Ø      Give a “pop quiz” consisting of one problem—a pre-assessment. The students will have five minutes to solve the problem. Each student will write his/her start time and end time.

Ø      Present lesson, frequently checking for student understanding both by asking for volunteers to answer questions and by simply assessing facial expressions and body language. (I may need to continue the lesson the next day.)

Click here to link to PowerPoint parabola lesson, including pre- and post-assessments.

3-Day Plan—Day 2:

Ø      Finish lesson if necessary, then repeat the pre-assessment quiz, this time as a post-assessment, with students providing written explanations of the reasoning process.

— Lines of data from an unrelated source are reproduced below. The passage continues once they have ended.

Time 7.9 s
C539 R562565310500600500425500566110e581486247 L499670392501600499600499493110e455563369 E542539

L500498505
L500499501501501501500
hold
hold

Ø       Reveal the correct solution, and have students compare their two answers. For any students who solved the problem correctly both times, have them compare the amount of time that it took them each time—the second time should be faster, because they now have a more efficient strategy to use.

Ø      Have them write down what part of the lesson they understood most (and why), and what part they understood least (and why).

Ø      Announce assignment and tell students to work diligently, in groups or independently, for the remaining time—remind them to ask me questions if they need to, even if that means stopping by for a few minutes later in the day.

Ø      Provide them with the URL for a website that does math tutorials, in case they need extra help tonight while working on the assignment.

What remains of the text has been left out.